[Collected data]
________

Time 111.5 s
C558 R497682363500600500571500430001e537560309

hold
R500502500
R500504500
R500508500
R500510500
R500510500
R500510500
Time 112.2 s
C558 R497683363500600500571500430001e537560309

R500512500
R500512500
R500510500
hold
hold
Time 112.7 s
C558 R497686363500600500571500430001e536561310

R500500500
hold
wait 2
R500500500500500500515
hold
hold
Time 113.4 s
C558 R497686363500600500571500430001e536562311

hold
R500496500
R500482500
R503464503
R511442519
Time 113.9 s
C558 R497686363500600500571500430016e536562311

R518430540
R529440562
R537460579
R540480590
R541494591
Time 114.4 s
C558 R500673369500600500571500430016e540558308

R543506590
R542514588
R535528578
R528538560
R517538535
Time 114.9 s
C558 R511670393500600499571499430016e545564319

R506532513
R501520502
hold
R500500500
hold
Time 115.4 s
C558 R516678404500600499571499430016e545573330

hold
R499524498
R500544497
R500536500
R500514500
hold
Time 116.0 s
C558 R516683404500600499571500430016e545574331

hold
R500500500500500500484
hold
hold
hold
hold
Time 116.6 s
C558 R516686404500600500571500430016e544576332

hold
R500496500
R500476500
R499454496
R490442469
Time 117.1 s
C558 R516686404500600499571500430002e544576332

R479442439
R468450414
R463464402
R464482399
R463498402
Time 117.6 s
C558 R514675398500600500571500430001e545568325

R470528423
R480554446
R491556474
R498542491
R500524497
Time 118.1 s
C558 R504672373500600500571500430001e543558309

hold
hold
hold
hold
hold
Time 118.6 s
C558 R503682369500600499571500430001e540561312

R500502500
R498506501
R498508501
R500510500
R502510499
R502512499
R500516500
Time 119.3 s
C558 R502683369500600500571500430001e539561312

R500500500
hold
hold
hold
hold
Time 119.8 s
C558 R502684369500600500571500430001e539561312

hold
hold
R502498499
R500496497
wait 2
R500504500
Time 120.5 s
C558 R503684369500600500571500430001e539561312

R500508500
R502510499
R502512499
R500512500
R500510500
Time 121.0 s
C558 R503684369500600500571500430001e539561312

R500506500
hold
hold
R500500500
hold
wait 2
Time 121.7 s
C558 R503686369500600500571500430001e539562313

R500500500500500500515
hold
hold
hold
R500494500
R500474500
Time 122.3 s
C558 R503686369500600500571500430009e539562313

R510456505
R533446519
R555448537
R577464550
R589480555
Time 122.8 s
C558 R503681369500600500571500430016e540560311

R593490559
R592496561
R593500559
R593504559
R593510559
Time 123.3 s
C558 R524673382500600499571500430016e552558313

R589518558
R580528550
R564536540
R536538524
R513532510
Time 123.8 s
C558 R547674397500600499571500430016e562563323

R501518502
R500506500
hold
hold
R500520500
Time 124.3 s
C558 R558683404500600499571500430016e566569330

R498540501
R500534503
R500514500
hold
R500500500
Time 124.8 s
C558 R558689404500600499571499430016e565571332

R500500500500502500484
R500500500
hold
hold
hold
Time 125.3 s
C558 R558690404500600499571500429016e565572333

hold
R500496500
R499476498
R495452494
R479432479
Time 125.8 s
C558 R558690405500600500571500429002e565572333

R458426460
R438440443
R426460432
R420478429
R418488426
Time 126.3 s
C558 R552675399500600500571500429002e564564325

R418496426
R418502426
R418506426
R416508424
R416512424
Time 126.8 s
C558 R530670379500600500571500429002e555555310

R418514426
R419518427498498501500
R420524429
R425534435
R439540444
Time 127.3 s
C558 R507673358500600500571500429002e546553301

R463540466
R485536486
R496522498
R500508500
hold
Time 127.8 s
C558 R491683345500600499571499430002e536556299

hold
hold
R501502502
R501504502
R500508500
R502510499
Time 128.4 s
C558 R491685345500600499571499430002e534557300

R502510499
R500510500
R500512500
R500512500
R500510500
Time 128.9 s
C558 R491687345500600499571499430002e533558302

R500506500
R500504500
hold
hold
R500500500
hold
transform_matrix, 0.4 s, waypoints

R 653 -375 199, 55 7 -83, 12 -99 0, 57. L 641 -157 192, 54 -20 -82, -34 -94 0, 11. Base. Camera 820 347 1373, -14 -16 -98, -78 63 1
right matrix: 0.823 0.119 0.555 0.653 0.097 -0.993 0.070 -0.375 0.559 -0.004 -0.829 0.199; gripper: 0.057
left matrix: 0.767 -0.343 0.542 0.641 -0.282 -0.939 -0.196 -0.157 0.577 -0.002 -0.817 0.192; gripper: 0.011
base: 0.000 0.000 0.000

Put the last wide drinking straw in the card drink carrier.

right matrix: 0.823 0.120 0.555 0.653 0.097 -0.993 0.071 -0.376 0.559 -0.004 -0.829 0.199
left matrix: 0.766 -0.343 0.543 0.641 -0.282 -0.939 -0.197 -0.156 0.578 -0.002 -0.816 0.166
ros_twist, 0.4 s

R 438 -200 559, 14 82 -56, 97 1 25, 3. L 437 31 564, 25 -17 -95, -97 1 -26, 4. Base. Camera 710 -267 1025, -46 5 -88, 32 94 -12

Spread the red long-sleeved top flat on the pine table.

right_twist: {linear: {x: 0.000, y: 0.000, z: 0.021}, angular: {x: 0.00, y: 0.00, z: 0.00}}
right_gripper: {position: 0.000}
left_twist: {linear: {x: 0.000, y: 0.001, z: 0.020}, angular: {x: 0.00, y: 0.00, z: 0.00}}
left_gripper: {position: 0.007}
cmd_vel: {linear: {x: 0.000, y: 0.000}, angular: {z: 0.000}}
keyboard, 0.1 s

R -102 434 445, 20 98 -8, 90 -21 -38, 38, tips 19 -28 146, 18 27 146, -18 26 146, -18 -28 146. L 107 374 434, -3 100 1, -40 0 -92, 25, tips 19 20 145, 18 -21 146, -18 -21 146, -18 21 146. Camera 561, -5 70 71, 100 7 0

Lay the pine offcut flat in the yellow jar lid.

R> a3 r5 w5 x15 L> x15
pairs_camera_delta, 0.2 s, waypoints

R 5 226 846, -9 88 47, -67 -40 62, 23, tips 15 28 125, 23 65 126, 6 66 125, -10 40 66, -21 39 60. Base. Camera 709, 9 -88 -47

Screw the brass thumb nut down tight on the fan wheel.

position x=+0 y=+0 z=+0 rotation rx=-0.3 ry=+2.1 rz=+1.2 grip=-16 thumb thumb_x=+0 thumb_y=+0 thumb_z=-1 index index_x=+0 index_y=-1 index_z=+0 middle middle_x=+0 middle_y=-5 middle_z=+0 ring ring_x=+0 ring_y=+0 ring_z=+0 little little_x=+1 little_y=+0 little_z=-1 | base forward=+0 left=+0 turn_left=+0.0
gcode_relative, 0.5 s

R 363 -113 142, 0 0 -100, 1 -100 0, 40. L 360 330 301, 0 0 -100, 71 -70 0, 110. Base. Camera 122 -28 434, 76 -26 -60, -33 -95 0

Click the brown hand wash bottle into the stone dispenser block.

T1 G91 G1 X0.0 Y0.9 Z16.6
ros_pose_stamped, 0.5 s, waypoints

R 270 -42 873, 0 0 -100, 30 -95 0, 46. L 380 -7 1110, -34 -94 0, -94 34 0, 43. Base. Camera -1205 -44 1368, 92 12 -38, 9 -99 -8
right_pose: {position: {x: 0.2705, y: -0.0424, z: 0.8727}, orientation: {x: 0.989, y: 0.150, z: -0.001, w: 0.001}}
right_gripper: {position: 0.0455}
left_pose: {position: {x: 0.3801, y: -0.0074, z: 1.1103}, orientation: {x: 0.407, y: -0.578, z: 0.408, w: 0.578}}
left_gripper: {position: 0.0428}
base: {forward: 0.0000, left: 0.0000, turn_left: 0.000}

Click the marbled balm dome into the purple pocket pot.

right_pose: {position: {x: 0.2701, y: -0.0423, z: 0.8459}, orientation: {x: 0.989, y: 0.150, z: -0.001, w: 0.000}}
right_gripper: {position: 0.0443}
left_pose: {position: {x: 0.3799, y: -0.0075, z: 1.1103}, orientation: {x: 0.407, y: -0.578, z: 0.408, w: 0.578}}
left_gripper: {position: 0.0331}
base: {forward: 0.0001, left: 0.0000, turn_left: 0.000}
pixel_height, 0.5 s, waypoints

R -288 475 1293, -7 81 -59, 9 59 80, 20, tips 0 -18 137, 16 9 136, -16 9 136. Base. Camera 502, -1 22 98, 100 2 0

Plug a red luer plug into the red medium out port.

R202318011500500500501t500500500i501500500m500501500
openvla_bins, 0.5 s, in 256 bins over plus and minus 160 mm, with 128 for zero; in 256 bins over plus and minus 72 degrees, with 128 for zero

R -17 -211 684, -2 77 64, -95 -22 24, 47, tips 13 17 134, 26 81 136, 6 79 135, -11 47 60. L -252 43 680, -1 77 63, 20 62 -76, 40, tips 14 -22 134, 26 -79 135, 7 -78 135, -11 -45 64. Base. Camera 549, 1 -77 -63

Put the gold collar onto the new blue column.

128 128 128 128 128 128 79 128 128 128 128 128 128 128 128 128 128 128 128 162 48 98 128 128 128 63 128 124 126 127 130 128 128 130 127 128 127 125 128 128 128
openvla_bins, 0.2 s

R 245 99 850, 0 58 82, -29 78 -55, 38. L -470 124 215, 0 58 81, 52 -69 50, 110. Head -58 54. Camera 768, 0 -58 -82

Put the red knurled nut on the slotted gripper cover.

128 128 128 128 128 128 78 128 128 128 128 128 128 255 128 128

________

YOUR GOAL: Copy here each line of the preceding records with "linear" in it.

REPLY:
right_twist: {linear: {x: 0.000, y: 0.000, z: 0.021}, angular: {x: 0.00, y: 0.00, z: 0.00}}
left_twist: {linear: {x: 0.000, y: 0.001, z: 0.020}, angular: {x: 0.00, y: 0.00, z: 0.00}}
cmd_vel: {linear: {x: 0.000, y: 0.000}, angular: {z: 0.000}}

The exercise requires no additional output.